The second query retrieves 119 matches from all of the historical corpora of English (423,970 tokens) in a little under 3 minutes.
The results of the query need to be reviewed "by hand". They include

Clearly irrelevant

(2)     "Of" clearly heads a complement.
We have voted many qualities to be virtues, now, ___ that they never thought (PP of (IP-PPL calling _t_ virtues formerly.))
(PPCMBE, COLMAN-1805,22.119)

Possibly irrelevant

(3) a.   "Of" clearly heads a complement, but does "against" head a complement or an adjunct?
it's a - in fact - an emergency ___ I never thought (PP of (IP-PPL providing against _t_.))
(PPCMBE, BROUGHAM-1861,30.1115)
b.   Is "which" extracted out of the gerund clause (violating the CED)?
after this he detach'd the Band of Persians called the Immortal Regiment,
which _t_ (IP-PPL meeting with the same Success, Xerxes is said to have leapt three times out of his Throne ... )
(PPCMBE, HIND-1707,310.150)
Or does "which" pied-pipe the gerund clause (vacuously respecting the CED)?
after this he detach'd the Band of Persians called the Immortal Regiment,
which meeting with the same Success , _t_ Xerxes is said to have leapt three times out of his Throne ...

Clearcut examples

(4) a.   by envy of that power or honour, which they have in vain laboured to acquire _t_ ;
(PPCMBE, BURTON-1762,2,22.325)
b.   these Five-and-thirty Articles, which Garde-des-Sceaux is waxing hoarse with reading _t_
(PPCMBE, CARLYLE-1837,1,140.93)
c.   and could not find the Town of Teguantepeque, which they went to seek _t_ .
(PPCMBE, COOKE-1712,1,442.370)
d.   But where is the young Gentlewoman ___ that we came to drink with _t_ :
(PPCMBE, DAVYS-1716,24.38)
e.   and then she repeated over a Catalogue of Names and Titles, many of which we might, perhaps, be guilty of a Breach of Privilege by inserting _t_ .
(PPCMBE, FIELDING-1749,3,11.408)
f.   ... Canning who completed by his death his victory in the country ___ he had been sent to govern _t_
(PPCMBE, TROLLOPE-1882,179.382)
(5)     ... whatever obstacles the small remnant of his followers may assist him in throwing _t_ in the way of Government
(PPCMBE, WOLLASTON-1793,23.184)
(6) a.   a poor Town, call'd Santa Maria, which having taken _t_ , they found nothing but a Parcel of wretched thatch'd Houses.
(PPCMBE, COOKE-1712,1,438.298)
b.   Two raised seats of cushions had been prepared, towards which the Regent waving his hand _t_ , with a very significant look, directed us to be seated.
(PPCMBE, TURNER2-1800,237.123)

Parasitic gaps

A subset of the hits retrieved by the CED violation query contain parasitic gaps - gaps that would ordinarily violate the CED, but that are licensed by a second, ordinary trace. If we wanted to retrieve only parasitic gaps, we could restrict the CED violation query as follows.

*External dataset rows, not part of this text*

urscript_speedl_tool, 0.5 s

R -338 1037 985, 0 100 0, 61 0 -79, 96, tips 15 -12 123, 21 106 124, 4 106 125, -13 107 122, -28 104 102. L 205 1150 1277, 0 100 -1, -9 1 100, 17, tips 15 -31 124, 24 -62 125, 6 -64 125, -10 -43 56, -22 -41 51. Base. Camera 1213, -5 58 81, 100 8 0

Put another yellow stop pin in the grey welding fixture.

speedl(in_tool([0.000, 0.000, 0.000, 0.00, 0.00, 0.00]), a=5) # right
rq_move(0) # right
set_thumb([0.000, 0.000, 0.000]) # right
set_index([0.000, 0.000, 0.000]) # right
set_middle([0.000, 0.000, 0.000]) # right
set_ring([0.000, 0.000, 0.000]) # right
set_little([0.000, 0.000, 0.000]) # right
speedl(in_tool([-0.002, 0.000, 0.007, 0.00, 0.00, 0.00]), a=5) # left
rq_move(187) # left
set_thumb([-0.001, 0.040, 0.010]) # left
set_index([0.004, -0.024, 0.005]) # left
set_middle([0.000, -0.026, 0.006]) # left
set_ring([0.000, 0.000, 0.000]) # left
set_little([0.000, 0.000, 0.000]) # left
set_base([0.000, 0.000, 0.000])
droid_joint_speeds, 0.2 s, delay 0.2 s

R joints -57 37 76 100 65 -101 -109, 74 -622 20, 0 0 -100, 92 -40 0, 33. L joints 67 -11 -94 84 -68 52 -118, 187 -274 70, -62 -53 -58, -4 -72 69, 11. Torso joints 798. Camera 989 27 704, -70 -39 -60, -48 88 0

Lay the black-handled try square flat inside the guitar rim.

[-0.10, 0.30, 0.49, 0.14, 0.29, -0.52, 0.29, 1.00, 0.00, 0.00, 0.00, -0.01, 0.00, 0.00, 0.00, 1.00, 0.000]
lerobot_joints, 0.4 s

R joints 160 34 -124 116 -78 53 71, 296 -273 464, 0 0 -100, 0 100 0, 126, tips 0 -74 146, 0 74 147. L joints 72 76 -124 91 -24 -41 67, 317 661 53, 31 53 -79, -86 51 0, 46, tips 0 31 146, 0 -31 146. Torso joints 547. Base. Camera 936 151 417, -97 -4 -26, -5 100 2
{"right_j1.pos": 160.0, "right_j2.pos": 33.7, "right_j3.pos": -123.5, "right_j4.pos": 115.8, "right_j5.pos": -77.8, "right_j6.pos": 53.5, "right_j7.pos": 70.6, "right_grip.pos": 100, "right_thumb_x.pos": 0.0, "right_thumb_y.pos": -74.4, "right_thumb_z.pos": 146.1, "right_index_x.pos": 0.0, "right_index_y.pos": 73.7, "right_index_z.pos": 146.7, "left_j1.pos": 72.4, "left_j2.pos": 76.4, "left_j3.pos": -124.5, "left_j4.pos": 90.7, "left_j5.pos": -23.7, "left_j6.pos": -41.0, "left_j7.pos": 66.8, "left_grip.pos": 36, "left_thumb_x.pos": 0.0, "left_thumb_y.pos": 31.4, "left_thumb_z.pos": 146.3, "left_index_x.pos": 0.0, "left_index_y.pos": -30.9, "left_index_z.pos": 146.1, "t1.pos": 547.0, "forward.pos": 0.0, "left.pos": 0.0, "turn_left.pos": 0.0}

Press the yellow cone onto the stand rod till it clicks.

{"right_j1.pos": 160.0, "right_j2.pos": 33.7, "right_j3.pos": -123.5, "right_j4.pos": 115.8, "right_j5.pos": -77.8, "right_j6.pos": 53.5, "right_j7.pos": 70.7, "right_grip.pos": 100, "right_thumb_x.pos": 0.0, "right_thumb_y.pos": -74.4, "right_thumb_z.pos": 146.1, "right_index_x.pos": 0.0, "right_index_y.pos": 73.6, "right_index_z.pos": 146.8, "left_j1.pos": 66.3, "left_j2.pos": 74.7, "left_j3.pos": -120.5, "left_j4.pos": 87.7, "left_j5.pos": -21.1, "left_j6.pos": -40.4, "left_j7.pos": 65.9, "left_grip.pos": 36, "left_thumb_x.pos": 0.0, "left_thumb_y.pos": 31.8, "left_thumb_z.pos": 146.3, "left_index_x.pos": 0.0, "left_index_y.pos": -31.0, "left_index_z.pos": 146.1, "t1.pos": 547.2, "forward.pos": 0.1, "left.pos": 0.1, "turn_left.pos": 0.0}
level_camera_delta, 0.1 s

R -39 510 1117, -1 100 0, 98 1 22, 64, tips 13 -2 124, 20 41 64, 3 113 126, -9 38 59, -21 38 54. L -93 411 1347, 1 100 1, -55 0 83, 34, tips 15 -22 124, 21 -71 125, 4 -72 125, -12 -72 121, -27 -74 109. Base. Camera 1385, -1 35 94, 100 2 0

( (CP-QUE (WNP-1 which article)
          (IP-SUB (NP-ACC *T*-1)
                  (DOD did)
                  (NP-SBJ you)
                  (VB file)
                  (PP (P without)
                      (IP-PPL (NP-ACC *T*-1)
                              (VAG reading))))
          (. ?)))

// finds (some) parasitic gaps 
node: CP-*

query:     (CP-* iDoms W*)

       AND (CP-* iDoms IP-SUB)

       AND (IP-SUB iDomsMod PP IP-PPL|IP-INF-PRP)

       // next two lines find the parasitic gap
       // identical to CED query except for indices in square brackets
       AND (IP-PPL|IP-INF-PRP doms [2]\*T*)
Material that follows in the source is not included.